Usually, screenings for kinase peptide specificity are performed with Oriented Peptide Libraries (OPL) (Hutti et al., 2004). This approach revolutionized the determination of kinase specificity, using a mix of solution-phase and solid-support strategies, making kinase specificity screenings both scalable and accurate (Yaffe, 2004). It consists in the quantification of the phosphorylation frequency in degenerate peptide libraries, composed of peptides with a fixed central phosphoacceptor residue and a fixed amino acid in any one of the positions flanking the phosphoacceptor, while the remaining positions are usually drawn from a uniform amino acids distribution. The phosphorylation reaction is performed incubating the kinase with radio-labeled ATP in solution-phase, and after, thanks to a C-terminal biotin tag that is present in all libraries, the peptides are fixed to avidin-coated membranes (Songyang et al., 1994; Hutti et al., 2004; Turk, 2008). The kinase preferences for certain amino acids in fixed peptide positions can then be encoded in consensus sequences, in Position Specific Scoring Matrices or more complex classifiers (Miller et al., 2008). From these data, it emerges that peptide specificities of distinct protein kinases are highly variable (Ubersax and Ferrell, 2007; Turk, 2008).

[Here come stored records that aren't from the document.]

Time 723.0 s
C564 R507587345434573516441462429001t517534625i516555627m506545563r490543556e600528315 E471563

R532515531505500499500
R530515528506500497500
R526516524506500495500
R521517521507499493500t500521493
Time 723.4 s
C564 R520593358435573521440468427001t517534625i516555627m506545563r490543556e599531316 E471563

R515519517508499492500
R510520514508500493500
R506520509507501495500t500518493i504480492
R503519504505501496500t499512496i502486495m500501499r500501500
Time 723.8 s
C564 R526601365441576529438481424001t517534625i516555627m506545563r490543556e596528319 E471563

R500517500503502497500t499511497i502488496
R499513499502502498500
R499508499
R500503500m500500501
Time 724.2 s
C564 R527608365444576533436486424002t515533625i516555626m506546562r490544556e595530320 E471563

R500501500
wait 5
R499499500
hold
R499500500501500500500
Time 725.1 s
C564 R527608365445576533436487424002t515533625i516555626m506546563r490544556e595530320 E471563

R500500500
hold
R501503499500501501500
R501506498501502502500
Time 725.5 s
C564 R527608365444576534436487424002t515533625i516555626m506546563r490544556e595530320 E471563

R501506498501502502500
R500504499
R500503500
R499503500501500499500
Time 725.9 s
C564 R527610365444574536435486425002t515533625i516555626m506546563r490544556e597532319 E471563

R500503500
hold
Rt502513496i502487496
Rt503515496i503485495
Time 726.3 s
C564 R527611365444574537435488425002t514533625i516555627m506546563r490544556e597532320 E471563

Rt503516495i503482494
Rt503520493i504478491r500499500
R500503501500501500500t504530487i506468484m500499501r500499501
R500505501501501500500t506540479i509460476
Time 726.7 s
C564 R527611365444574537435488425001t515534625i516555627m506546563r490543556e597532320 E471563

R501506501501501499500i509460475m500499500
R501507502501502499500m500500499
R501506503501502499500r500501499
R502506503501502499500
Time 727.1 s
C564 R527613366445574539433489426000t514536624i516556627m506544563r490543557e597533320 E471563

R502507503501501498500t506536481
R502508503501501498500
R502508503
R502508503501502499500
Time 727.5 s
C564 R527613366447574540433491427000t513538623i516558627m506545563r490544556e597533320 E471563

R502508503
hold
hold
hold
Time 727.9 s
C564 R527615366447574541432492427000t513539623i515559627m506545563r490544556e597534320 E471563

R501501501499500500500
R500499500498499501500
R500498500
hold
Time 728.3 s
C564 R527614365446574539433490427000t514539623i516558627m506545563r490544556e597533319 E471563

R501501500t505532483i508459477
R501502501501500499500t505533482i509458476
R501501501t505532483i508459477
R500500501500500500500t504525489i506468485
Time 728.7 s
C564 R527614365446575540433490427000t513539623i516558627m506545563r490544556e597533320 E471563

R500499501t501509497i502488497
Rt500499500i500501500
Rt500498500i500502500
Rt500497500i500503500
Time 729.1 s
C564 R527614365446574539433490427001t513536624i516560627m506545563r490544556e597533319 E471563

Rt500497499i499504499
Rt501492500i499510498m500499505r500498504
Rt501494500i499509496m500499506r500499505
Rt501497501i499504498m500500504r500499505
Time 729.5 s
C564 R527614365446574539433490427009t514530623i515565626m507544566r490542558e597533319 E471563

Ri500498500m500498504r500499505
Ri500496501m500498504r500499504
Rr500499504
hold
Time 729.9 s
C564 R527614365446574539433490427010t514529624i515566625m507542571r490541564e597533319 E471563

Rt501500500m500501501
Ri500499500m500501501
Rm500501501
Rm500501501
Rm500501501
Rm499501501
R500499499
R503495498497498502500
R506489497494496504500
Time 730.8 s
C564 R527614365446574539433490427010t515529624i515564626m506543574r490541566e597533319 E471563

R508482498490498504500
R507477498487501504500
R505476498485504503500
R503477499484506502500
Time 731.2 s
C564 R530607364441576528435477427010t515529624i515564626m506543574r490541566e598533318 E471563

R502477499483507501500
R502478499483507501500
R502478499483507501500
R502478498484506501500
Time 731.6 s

It is generally assumed that the specificity between kinases and substrates is mostly driven by the substrate-binding pocket residues (Ellis and Kobe, 2011), even if also residues localized far from the kinase binding cleft may contribute to shape the peptide specificity.

The Substrate Side: Peptide Sequence vs. 3d Motifs

Durek and collegues attempted to characterize 3d-signature phosphorylation site motifs and evaluated their contribution to phosphorylation site prediction performance (Durek et al., 2009). They studied the spatial distribution of amino acids from 2 to 10 Angstrom around each phosphosite, and defined family-specific 3d-profiles. They reported a modest improvement in predicting the kinase families that phosphorylate serine phosphosites, due to the inclusion of structural information. Despite the small discriminatory power of 3d motifs, structural information, like disorder and secondary structure predictions can more efficiently be deployed to improve phosphorylation site predictors performances (Iakoucheva et al., 2004; Durek et al., 2009).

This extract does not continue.